Da die bildende Kunst im Sozialismus eine ideologische Erziehungsfunktion zu übernehmen hatte, sah man auch in den Kunstschulen Orte der Umerziehung und des Vorbildes. In einer jahrelangen propagandistischen Formalismuskampagne sollte der sozialistische Realismus als künstlerische Ideologie durchgesetzt werden – unter dem Motto „Kunst als Spiegel der Gesellschaft“. Um den „ernsten Einbrüchen des Klassenfeindes“ entgegenzuwirken, wurden „Vertreter der Dekadenz“ entfernt oder in die Industrie „strafversetzt“. Andere (wie Erwin Hahs) gingen in die „innere Isolation“ oder nach Westdeutschland. Ein Aderlass, von dem sich die Burg lange nicht erholte. Sie verlor immer mehr ihre Selbstständigkeit in der Verwaltung und bei der Erstellung der Lehr- und Stundenpläne. Ausdruck dessen war 1956 auch die administrative Angliederung an die Kunsthochschule Berlin-Weißensee als Institut für künstlerische Werkgestaltung.

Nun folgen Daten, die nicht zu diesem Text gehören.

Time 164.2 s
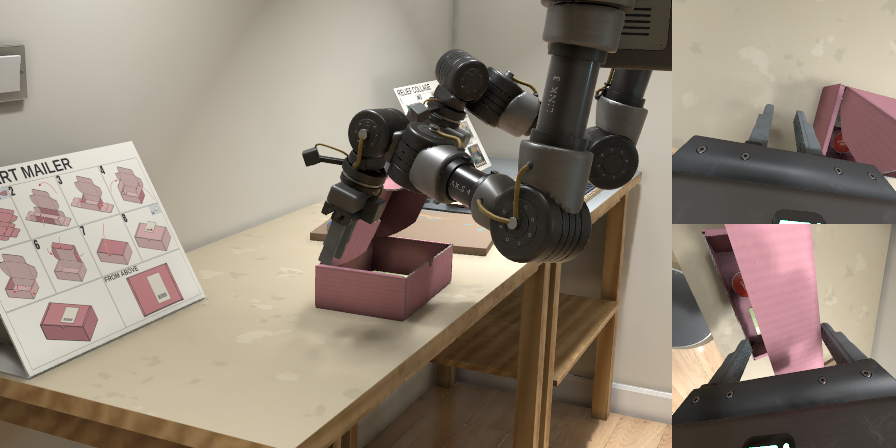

Schließlich gelang es aber 1958, für die Burg den Status einer Hochschule für industrielle Formgestaltung zu erhalten. Damit war eine Schließung der Kunstschule wie in Leipzig, Magdeburg oder Erfurt abgewendet worden. Mit dieser offiziellen Anerkennung konnte ein breitgefächertes Spektrum von Designabteilungen errichtet werden und die Ausbildung erhielt neue inhaltliche Orientierungen. Es war gewissermaßen die Geburtsstunde eines neuen Berufs, des Industriedesigners.
In den folgenden Jahren wurde die Burg neben Berlin-Weißensee zur wichtigsten Ausbildungsstätte für Designerinnen und Designer. Allerdings wurden die bildkünstlerischen und werkkünstlerischen Fachrichtungen eingeschränkt. Aus ihnen wurden spezielle Designerrichtungen wie Textildesign, Spielzeug- oder Möbelgestaltung. Mit der Eröffnung des Fachgebietes Mode und mit ersten rechnergestützten Designentwürfen versuchte die Burg in den letzten DDR-Jahren dem Trend der Zeit zu folgen.
Die politische Wende 1989/90 war auch für die „Burg“ einschneidend, doch nach einer schwierigen Phase erlebte sie einen hoffnungsvollen Neubeginn. Fachbereiche und Ausbildungsprogramme wurden den neuen gesellschaftlichen Verhältnissen entsprechend verändert, wobei auch neue Hochschullehrer berufen wurden. Vor allem der Maler und Grafiker Ludwig Ehrler – Rektor von 1998 bis 2003 – navigierte die Hochschule auf dem schwierigen Kurs des Umbruchs und der Neufindung. Heute pflegt die Kunsthochschule Kontakte zu 72 Kunst- und Designhochschulen weltweit und ist in verschiedene internationale Netzwerke eingebunden.
Nun feiert die „Burg“ also ihr 100-jähriges Bestehen, und das mit einem breitgefächerten Programm unter dem Thema „BURG findet Stadt“. Veranstaltungen und Ausstellungen sind bis zum Dezember geplant. Jubiläumshöhepunkt wird sicher die Festwoche vom 26. bis 29. Mai sein.